In 1971, she designed Rani's dresses in film Tehzeeb and she had her boutique called Fantasia.

== Personal life ==
After retiring from the film industry in the late 1960s, Rakhshi married a wealthy gentleman and stepped away from the limelight. She focused on raising her daughters, who attended her alma mater, St. Denny's College in Murree. In her later years, she expressed a desire for her daughters to follow in her footsteps as professional dancers.

== Filmography ==
=== Film ===

| Year | Title | Role |
|---|---|---|
| 1947 | Director | Hindi |
| 1955 | Jallan | Urdu |
| 1955 | Ilteja | Urdu |
| 1955 | Patay Khan | Punjabi |
| 1956 | Dulla Bhatti | Punjabi |
| 1956 | Peengan | Punjabi |
| 1956 | Intezar | Urdu |
| 1956 | Sarfarosh | Urdu |
| 1956 | Pavan | Urdu |
| 1956 | Baghi | Urdu |
| 1957 | Seestan | Urdu |
| 1957 | Anjaam | Urdu |
| 1957 | Nooran | Punjabi |
| 1957 | Zulfan | Punjabi |
| 1958 | Changez Khan | Urdu |
| 1958 | Neya Zamana | Urdu |
| 1958 | Lakhpati | Urdu |
| 1958 | Pardesi | Sindhi |
| 1958 | Sitaron Ki Dunya | Urdu |
| 1958 | Sassi Punnu | Sindhi |
| 1958 | Bharosa | Urdu |
| 1958 | Aakhri Dao | Urdu |
| 1959 | Naji | Punjabi |
| 1959 | Jhoomer | Urdu |
| 1959 | Teray Baghair | Urdu |
| 1959 | Neend | Urdu |
| 1959 | Aaj Kal | Urdu |
| 1959 | Jago Hua Savera | Urdu / Bengali |
| 1959 | Lalkar | Urdu |
| 1960 | Rahguzar | Urdu |
| 1960 | Hamsafar | Urdu |
| 1960 | Shehzadi | Urdu |
| 1960 | Salma | Urdu |
| 1960 | Shehbaz | Urdu |
| 1960 | Sahil | Urdu |
| 1960 | Shaam Dhalay | Urdu |
| 1960 | Saheli | Urdu |
| 1961 | Chhotay Sarkar | Urdu |
| 1961 | Bombay Vala | Urdu |
| 1961 | Gul Bakavli | Urdu |
| 1961 | BeKhabar | Urdu |
| 1961 | Gulfam | Urdu |
| 1961 | Lakhon Fasanay | Urdu |
| 1962 | Paharan | Punjabi |
| 1962 | Suraj Mukhi | Urdu |
| 1967 | Bahadur | Urdu |

== Legacy ==
Rakhshi is often compared to Bollywood's Sheila Ramani for her sophisticated and bold image. She paved the way for the "item song" culture in Pakistan, maintaining a professional and friendly rivalry with contemporary dancers like Amy Minwala.

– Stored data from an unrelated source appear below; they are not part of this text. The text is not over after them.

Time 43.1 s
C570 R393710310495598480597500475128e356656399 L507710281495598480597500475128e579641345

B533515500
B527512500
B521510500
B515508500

=== Artistry and Style ===
Rakhshi was often compared to Bollywood actress Sheila Ramani for her sophisticated, modern aesthetic. She was a skilled dress designer, often designing her own "thin" and stylish dresses, which were considered provocative and ahead of their time by 1950s societal standards. She maintained a professional relationship with her contemporary, Amy Minwala, though they remained the only two dancers of that era to carve out a permanent niche for themselves.

=== Cultural Impact ===
Rakhshi's roles as a "vamp" allowed her to break social taboos by portraying assertive, stylish, and Westernized characters. This archetype paved the way for future Lollywood stars like Niggo and Amy Minwala.